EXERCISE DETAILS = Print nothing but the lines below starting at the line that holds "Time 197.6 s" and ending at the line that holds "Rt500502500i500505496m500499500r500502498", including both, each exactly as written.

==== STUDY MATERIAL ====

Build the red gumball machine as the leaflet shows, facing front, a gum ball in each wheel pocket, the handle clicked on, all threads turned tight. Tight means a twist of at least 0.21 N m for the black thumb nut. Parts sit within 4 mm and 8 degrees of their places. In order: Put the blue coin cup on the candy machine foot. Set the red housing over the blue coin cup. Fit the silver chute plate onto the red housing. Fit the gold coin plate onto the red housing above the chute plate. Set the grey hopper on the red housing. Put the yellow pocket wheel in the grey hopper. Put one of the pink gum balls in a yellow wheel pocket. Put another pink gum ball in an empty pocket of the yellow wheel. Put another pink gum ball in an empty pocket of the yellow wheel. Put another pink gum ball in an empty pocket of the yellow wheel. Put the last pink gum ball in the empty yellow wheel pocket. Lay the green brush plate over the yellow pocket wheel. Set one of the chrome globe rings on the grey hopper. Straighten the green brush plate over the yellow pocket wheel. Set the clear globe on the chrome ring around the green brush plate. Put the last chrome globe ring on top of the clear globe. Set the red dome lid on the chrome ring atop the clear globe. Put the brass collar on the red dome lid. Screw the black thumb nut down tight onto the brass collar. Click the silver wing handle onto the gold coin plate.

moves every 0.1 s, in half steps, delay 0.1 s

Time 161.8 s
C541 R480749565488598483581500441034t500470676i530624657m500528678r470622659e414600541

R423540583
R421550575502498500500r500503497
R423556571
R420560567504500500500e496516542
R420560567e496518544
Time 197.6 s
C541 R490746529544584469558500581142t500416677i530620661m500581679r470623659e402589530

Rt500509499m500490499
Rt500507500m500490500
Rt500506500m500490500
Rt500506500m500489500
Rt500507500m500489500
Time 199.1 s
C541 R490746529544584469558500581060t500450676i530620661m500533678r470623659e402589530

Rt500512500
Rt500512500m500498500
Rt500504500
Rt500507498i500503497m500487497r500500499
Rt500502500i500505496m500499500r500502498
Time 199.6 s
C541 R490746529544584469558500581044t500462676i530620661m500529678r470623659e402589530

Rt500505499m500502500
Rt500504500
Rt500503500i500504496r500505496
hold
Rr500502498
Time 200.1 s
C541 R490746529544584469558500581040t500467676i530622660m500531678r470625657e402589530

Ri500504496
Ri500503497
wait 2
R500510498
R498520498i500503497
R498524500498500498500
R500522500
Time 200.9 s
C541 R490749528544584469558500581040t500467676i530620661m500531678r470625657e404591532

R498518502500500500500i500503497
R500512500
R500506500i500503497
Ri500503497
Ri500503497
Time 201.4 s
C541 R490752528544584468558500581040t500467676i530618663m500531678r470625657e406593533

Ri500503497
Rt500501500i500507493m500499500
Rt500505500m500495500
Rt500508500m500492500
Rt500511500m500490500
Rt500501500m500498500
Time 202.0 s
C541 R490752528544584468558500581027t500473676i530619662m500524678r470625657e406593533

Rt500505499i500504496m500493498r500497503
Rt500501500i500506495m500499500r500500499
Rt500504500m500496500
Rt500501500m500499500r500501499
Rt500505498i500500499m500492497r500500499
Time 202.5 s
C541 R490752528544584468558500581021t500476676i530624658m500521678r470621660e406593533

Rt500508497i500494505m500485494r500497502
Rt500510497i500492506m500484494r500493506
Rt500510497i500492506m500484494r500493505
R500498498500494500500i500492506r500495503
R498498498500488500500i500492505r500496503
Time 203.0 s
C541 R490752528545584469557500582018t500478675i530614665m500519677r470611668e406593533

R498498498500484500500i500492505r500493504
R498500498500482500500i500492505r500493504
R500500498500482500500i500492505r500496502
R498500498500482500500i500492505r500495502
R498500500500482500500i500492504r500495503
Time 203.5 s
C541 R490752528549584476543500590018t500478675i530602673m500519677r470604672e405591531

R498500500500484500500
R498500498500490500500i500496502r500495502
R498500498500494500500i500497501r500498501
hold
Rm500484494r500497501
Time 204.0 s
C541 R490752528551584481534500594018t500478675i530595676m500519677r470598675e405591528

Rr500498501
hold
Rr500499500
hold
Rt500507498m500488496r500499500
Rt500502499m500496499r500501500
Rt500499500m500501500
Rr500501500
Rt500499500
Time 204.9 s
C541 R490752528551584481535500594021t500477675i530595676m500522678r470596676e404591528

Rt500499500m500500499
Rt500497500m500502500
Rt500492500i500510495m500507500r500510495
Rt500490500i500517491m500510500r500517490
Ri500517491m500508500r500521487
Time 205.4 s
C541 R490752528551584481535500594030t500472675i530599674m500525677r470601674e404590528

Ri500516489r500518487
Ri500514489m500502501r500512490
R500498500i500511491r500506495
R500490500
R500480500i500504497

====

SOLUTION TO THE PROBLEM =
Time 197.6 s
C541 R490746529544584469558500581142t500416677i530620661m500581679r470623659e402589530

Rt500509499m500490499
Rt500507500m500490500
Rt500506500m500490500
Rt500506500m500489500
Rt500507500m500489500
Time 199.1 s
C541 R490746529544584469558500581060t500450676i530620661m500533678r470623659e402589530

Rt500512500
Rt500512500m500498500
Rt500504500
Rt500507498i500503497m500487497r500500499
Rt500502500i500505496m500499500r500502498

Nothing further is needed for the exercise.